悩んだ男性は、本人に代わって退職の意思を雇用主に伝える代行業に依頼した。5万円の利用料がかかったが、園の職員と顔を合わさずに手続きを済ませることができた。「精神的に救われた」。体調も回復し今は製造業の工場で働く。
▽「権利 奪えない」
こうした代行業は今、東京を中心に10社以上ある。男性の手続きを請け負ったEXIT(東京)は2017年の創業。雇用主へ退職の意向を電話で伝え、必要なやりとりを代行する。現在、月約300件の依頼があるという。
同社の岡崎雄一郎共同代表は「辞めたせいで会社が不利益を被ったら訴訟を起こすと脅された人もいた。逆に、何とか残ってほしいと情に訴えるケースも。ただ企業がどんなに圧力をかけても労働者の『辞める』権利を奪うことはできない」。実際、全ての事案で退職は実現しているという。

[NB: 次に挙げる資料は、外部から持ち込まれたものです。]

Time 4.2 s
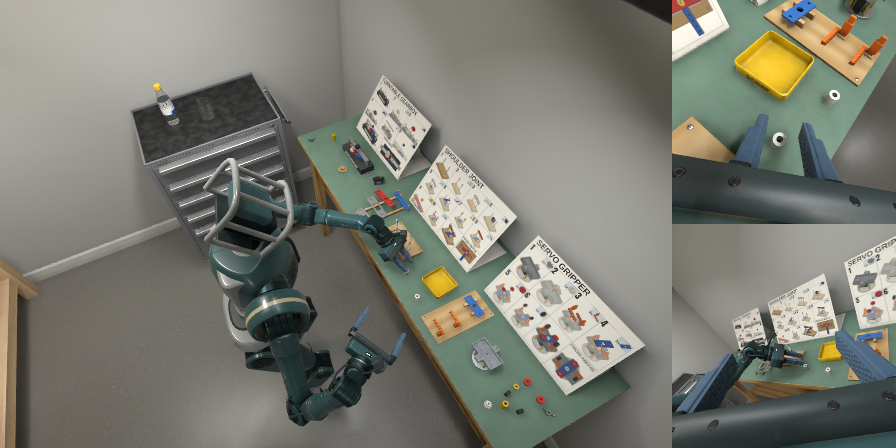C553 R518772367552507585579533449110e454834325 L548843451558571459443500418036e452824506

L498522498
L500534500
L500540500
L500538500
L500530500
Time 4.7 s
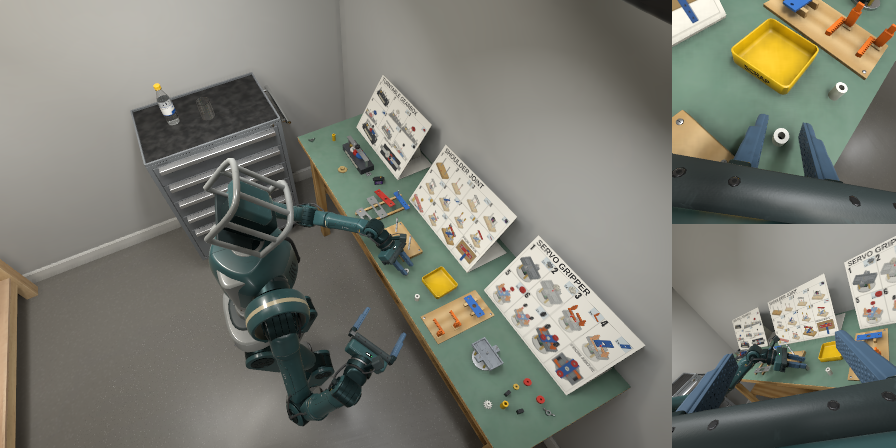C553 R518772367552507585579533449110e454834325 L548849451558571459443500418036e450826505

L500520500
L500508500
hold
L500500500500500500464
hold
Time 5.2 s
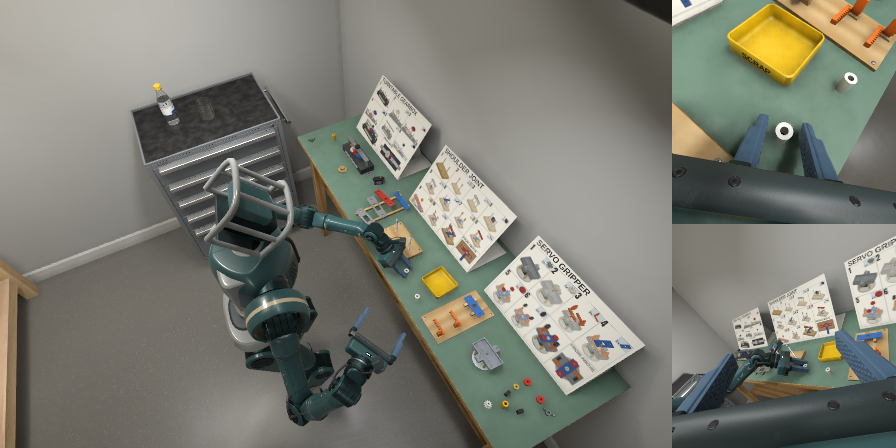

労働問題に詳しい安田女子大現代ビジネス学部の辻秀典教授(労働法)は「辞めさせないハラスメント」について「人員不足による企業の余裕のなさが悪い循環を生み、自らの首を絞めている状態」とみる。「自分は会社から大切にされているという実感こそ、人材流出を防ぐ鍵。従業員がやりがいを感じられるような前向きなメッセージを発信し続ける必要がある」としている。